STS are a heterogeneous group of mesenchymal neoplasms with a median OS in the range of 18 months in the metastatic setting and poor options for systemic therapy [1]. While recent work suggests that certain STS subtypes may have a highly inflammatory tumor microenvironment, the translocation-associated sarcomas SS and MRCL appear to be ‘cold’ with few infiltrating Tcells and little PD-L1 expression. While checkpoint inhibitors may quickly become important options for the highly mutated sarcomas, tumors such as SS and MRCL may need additional interventions to increase the size of the tumor-specific T-cell response. Because these tumors have strong expression of the highly immunogenic protein NY-ESO-1, they may be ideal targets for a strategy including therapeutic vaccination.

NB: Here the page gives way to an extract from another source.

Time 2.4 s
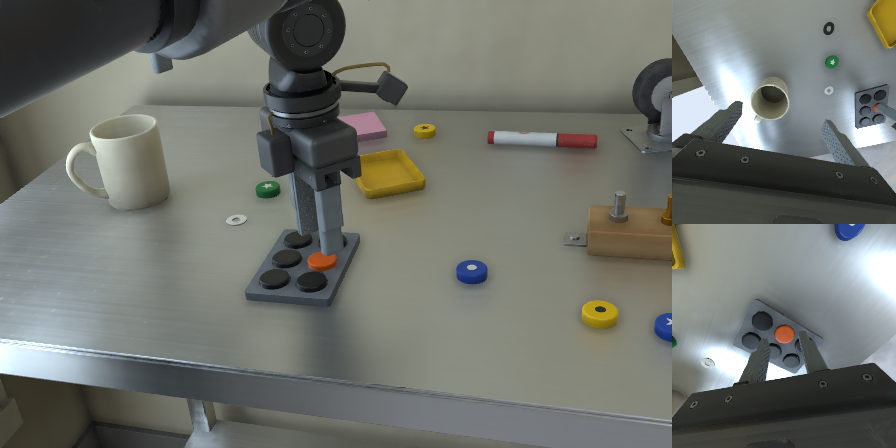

LV305 is the first DC-targeted LV for in vivo immunization to be studied in the clinic, notably in SS and MRCL. These STS subtypes are complex diseases with immunosuppressive, noninflammatory tumor immune microenvironments. In this context, it is important to note that LV305/CMB305 show signals of clinical activity in multiple independent single-arm Phase 1 trials in these tumor types as well as the randomized C232 study with survival rates comparing favorably to the standard of care chemotherapy. The vector is safe, without evidence of viral persistence and is well tolerated. It induces a potent NYESO-1-specific CD4 and CD8 T-cell response. CMB305 further boosts this response using a TLR4 agonist resulting in robust CD4+ T-cell response and antibody generation. Combination therapies, such as PD-1 or PD-L1-targeted agents, may further improve its activity. Thus, the LV305 and the CMB305 regimens have clear potential to impact the treatment of SS and MRCL and possibly also other STS and other malignancies expressing NY-ESO-1. We expect additional trials in the coming years with the goal of definitively testing the clinical activity of this novel vaccine regimen. If successful, such trials could put this vaccine on a path toward regulatory approval.

Five-year view

We expect that several immunotherapies will become integrated into the standard of care for advanced STS during the next 5 years. During that time, we speculate that a Phase III trial of CMB305 will be completed and that CMB305 ultimately will become integrated into an effective regimen for SS and MRCL, perhaps in combination with a checkpoint inhibitor. As CMB305 finds its place among standard treatment options for sarcoma, it will also be tested in the context of the many other cancers that can express NY-ESO-1. We also expect that the ZVex vector backbone will be tested using other targets.